Глава 3

Спустя два часа мейстер Виннерхорф покидал наш дом, отягощенный новым знанием, против которого он никогда не возражал, и весьма солидным чеком. Подозреваю, последний был выписан дядюшкой не столько из желания отблагодарить мастера, приехавшего по вызову незамедлительно, сколько обеспечить его молчание.

– Это все он. – Тетушка Нинелия в сотый раз вознесла взгляд к потолку и руки картинно заломила. Обычно унылое выражение ее лица исчезло, и тетушка, оставшаяся без привычной маски, радовала прочих разнообразием гримас.

И обида. И злость. И гнев, и еще что-то… страх?

– Соблазнил мою девочку…

– Твоя девочка сама ему проходу не давала! – взвизгнула тетушка Фелиция, и я поморщилась. Слушать одну и ту же песню третий час кряду, признаться, надоело. Могли бы проявить больше уважения к покойной и не устраивать разборок.
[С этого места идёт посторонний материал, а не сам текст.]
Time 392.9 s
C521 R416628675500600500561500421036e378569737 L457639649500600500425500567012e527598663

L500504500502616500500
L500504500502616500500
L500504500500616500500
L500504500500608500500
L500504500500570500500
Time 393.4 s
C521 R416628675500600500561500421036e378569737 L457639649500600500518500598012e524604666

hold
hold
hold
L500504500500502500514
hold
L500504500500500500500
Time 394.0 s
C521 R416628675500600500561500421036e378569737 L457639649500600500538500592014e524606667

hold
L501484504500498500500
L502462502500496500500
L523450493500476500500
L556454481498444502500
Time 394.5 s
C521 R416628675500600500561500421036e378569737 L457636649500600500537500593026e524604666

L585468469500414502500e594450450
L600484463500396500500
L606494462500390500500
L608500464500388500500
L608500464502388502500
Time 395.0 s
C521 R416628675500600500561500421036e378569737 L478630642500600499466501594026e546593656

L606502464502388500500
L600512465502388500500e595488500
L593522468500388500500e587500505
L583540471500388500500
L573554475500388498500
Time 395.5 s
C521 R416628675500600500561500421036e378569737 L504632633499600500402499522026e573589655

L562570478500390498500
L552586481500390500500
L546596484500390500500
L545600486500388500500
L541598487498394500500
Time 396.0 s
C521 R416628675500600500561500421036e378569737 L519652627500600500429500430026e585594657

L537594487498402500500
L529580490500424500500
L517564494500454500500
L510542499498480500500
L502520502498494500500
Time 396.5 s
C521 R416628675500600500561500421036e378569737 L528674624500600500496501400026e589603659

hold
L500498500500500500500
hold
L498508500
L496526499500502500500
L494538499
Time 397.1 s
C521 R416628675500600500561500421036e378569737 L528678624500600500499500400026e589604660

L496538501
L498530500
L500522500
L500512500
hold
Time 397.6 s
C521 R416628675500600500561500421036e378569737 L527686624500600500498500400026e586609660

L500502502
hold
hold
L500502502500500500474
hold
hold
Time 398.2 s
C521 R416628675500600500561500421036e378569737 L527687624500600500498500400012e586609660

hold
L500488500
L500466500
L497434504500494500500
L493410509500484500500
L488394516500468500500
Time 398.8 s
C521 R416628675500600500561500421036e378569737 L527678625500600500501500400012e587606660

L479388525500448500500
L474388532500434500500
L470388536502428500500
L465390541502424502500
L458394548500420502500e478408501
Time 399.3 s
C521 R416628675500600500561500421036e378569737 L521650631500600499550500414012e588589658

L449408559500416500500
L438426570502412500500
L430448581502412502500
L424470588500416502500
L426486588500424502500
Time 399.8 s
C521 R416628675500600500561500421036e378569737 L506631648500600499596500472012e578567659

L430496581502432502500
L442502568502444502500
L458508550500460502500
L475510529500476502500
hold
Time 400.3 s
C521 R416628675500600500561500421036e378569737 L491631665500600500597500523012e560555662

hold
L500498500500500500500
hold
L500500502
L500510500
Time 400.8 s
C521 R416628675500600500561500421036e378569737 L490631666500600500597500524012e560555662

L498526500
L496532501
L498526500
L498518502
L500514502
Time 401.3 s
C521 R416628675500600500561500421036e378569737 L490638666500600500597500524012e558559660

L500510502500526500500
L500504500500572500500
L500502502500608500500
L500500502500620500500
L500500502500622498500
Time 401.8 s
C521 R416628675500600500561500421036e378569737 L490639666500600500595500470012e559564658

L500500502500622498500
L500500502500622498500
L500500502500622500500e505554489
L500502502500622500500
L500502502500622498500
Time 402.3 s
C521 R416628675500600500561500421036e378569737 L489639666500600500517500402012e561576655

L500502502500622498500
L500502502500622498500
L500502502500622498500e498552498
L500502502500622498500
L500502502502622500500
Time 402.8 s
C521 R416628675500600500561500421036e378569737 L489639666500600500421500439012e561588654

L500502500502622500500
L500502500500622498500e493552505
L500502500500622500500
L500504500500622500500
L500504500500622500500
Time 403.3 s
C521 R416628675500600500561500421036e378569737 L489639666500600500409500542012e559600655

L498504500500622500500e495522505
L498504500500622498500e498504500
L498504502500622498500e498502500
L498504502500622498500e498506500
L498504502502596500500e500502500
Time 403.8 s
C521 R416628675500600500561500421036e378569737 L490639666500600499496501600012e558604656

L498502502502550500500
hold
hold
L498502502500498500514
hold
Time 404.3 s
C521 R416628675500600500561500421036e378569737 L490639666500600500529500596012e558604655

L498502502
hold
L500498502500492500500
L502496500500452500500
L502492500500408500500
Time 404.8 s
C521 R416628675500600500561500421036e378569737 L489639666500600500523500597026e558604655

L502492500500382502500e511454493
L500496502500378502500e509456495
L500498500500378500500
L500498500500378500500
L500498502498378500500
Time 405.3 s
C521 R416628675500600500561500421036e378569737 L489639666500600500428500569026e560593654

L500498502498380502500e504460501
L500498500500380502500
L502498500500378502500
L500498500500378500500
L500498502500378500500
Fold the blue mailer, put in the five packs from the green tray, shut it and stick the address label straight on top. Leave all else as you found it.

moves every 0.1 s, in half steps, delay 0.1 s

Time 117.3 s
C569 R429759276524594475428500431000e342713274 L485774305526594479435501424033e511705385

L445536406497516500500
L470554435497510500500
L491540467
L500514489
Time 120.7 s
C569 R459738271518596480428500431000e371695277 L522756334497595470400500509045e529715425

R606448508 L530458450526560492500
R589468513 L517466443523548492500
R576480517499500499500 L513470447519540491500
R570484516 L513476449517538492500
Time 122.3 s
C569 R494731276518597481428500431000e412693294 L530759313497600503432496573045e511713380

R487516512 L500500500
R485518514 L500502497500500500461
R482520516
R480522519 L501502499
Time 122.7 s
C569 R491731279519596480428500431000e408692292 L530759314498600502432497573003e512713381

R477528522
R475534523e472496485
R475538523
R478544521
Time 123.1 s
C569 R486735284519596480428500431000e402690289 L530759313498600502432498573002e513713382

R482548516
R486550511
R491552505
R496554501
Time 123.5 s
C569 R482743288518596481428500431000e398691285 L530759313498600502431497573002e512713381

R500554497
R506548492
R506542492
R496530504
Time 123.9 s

Я отщипнула виноградинку и закинула в рот. Зажмурилась.

Признаюсь, были некоторые опасения… Скажем, те же личи, согласно научным данным, несмотря на развитый мозг и явные способности не только к мышлению, но и к обучению, и даже к весьма сложным действиям, напрочь лишены чувства вкуса. И я вовсе не о том вкусе, который заставляет их рядиться в гнилое тряпье… Об упырях и прочей низшей нечисти и упоминать не следует. Я, к счастью, упырем не была, да и от лича, крепко подозреваю, отличалась и в лучшую сторону – во всяком случае желания немедля вонзить клыки в шею дядюшки не возникало.

Виноград был кисловат. А местами и темноват. Подмороженный взяли… или это кухарка, решив, что в этой суматохе все равно не до нее, решила сэкономить, а сэкономленное сунуть в карман? Надо будет разобраться. Живая я или не очень, но беспорядка в доме не потерплю.

– Теперь она опозорена…

– Сама виновата. – Я забралась на подоконник и потрогала веночек из флердоранжа, который не просто водрузили на голову, но и закрепили дюжиной шпилек. Главное, что волосы залили лаком и столь густо, что просто взять и избавиться от украшения не представлялось возможным.

– Именно! – взвизгнула Фелиция.

Но Нинелия заломила руки.

– А твой сынок вообще трахает все, что движется…

…а вот клубнику я зимой не брала. Во-первых, тепличная почти лишена и вкуса, и аромата, а во-вторых, деньги за нее дерут совершенно неприличные.

Магия, мол… Земли…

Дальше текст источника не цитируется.